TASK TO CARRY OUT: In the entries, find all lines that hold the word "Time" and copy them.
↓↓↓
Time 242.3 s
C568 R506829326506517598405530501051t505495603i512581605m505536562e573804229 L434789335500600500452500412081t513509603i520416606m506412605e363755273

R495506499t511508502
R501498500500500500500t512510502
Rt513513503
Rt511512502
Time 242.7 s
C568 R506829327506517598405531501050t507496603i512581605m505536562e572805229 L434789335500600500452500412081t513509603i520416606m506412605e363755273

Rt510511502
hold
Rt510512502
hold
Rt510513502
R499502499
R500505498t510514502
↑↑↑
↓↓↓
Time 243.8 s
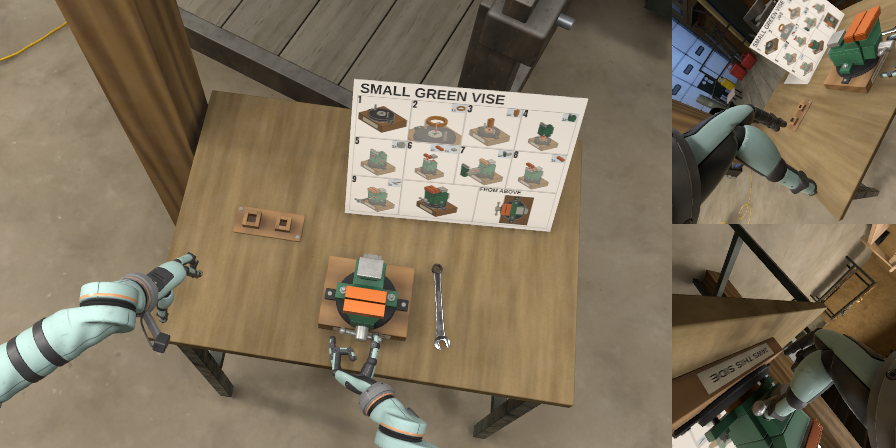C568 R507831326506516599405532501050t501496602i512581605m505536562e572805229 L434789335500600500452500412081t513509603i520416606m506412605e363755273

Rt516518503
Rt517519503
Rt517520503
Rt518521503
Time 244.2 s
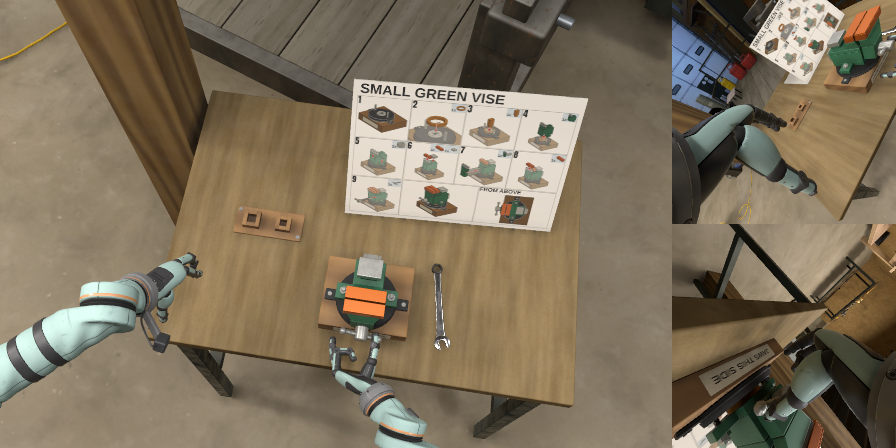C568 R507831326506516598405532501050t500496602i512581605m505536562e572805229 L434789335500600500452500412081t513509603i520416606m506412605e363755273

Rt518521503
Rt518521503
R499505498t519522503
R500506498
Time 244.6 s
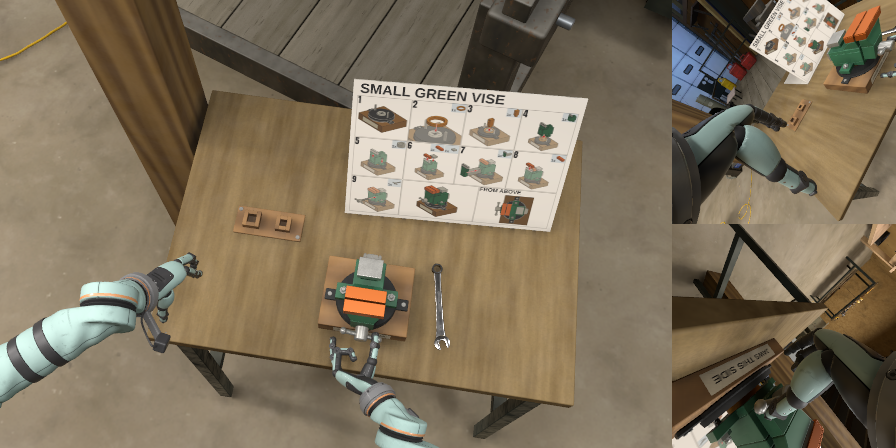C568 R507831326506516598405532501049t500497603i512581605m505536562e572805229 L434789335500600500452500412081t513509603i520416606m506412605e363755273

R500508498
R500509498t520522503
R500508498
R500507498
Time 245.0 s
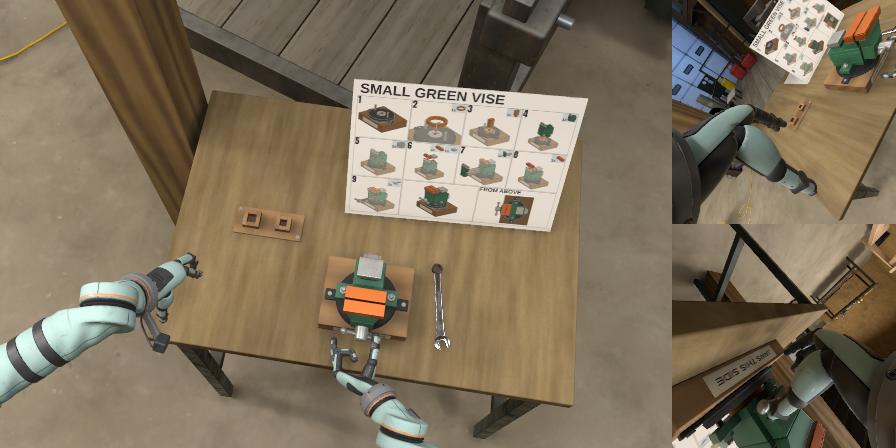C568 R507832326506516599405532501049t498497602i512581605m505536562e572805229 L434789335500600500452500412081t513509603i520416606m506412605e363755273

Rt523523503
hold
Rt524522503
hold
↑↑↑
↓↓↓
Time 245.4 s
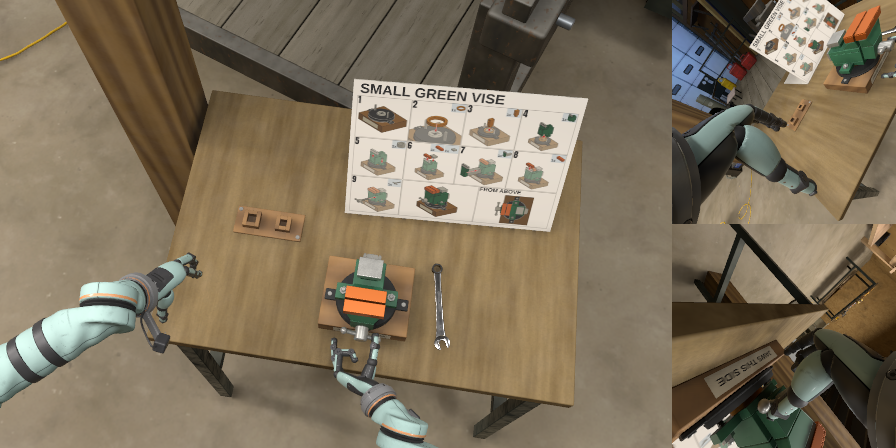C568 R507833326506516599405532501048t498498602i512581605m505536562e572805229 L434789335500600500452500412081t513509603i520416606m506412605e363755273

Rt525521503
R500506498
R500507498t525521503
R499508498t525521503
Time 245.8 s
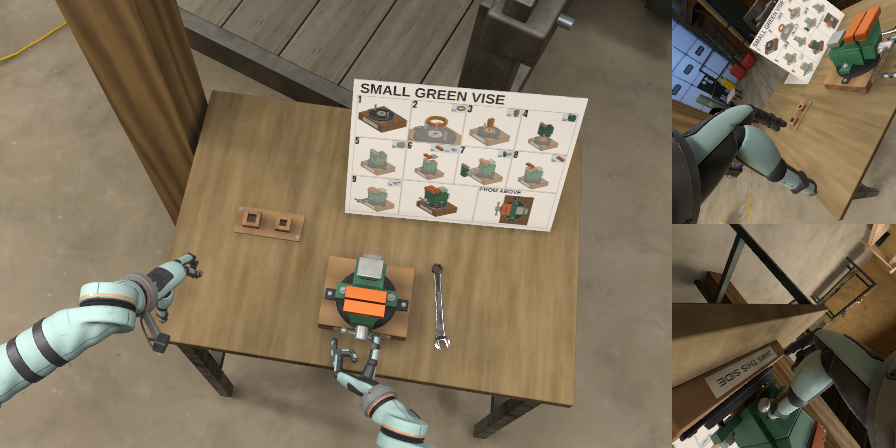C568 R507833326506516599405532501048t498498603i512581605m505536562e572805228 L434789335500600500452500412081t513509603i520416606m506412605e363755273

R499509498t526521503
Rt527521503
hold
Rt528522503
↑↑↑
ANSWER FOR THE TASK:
Time 242.3 s
Time 242.7 s
Time 243.8 s
Time 244.2 s
Time 244.6 s
Time 245.0 s
Time 245.4 s
Time 245.8 s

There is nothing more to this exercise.